I haven't seen a tool which does this, but it shouldn't be hard to create:

  1. Unzip the wsp packages (They're just cab files with an odd extension)
  2. Merge the directory structures
  3. Merge the manifest.xml files
  4. Zip the combined package
Per Jakobsen
+2  A: 

This is going to be painful, but to really do this correctly for production pushes you should drop vsewss 1.2, re-organize your projects inside of Visual Studio and use WSPBuilder.

WSPBuilder is great because it takes a lot of the manual work out of creating manifest, ddf and compiling the CAB.

JD
What is the advantage of WSPBuilder?
driAn
It strikes me as the least effort approach to addressing the root (project) structuring issue.
Jason Weber
+2  A: 

You are going to have to do a lot of the work that vsewss is doing in the background your self. there is a artical on MSDN about the basics on creating a WSP Creating a Solution Package in Windows SharePoint Services 3.0 A WSP is a cab file that contains a manifest.xml and a file structure, it is imortant that you place files in the right location in the WSP so they are deployed to the right location in SharePoint.

I agree with JD

This is going to be painful, but to really do this correctly for production pushes you should drop vsewss 1.2, re-organize your projects inside of Visual Studio and use WSPBuilder.

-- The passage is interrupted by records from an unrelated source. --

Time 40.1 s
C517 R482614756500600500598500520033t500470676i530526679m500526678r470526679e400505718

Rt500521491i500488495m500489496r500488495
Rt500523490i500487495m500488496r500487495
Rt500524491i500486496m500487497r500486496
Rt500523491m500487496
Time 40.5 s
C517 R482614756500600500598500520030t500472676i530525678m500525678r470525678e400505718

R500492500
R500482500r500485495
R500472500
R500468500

This would be a good time to restructure you code and assembly structure so as to minimise the number of assemblies you need to deploy.

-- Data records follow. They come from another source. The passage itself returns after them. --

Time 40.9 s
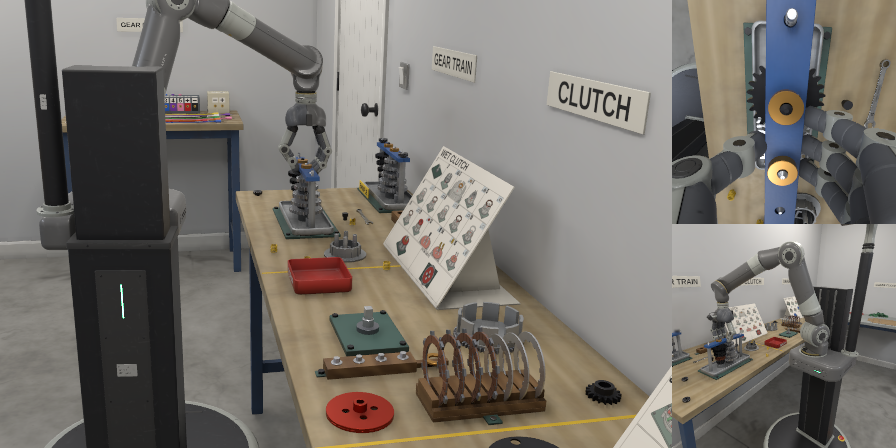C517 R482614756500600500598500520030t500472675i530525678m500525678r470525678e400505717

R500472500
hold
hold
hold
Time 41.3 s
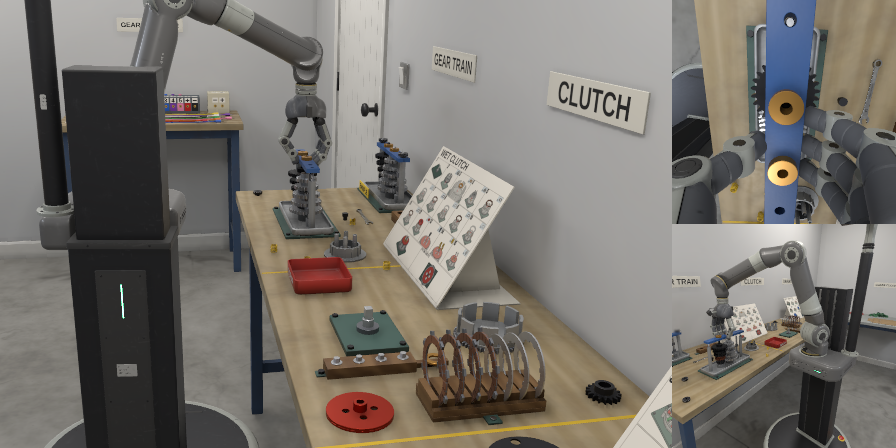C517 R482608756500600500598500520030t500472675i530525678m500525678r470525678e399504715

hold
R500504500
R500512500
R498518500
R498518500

If you have any Web Parts be sure to check that the Feature xml files are all corect as vsewss preparses and does text replacment befor generating its WSP files. It commanly stores a guid in the file where a full assembly name is requierd.

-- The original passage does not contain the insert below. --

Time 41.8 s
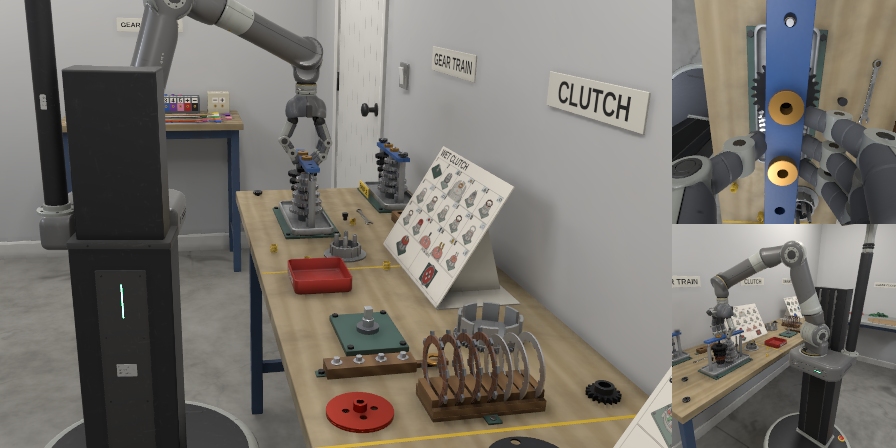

If you are going to be doing a lot of SharePoint dev work it is probly worth spending a bit of time learning how the manafest.xml and rest of the WSP packages work.

JC Vivian
+2  A: 

There is an advantage to not having all your code in a single WSP.. you can do partial deployments and you don't have all your code in a single gigantic Visual Studio Solution.

Why don't you script all WSP deployments in 1 script file? It seems a far more transparent solution than fiddling with the WSP itself.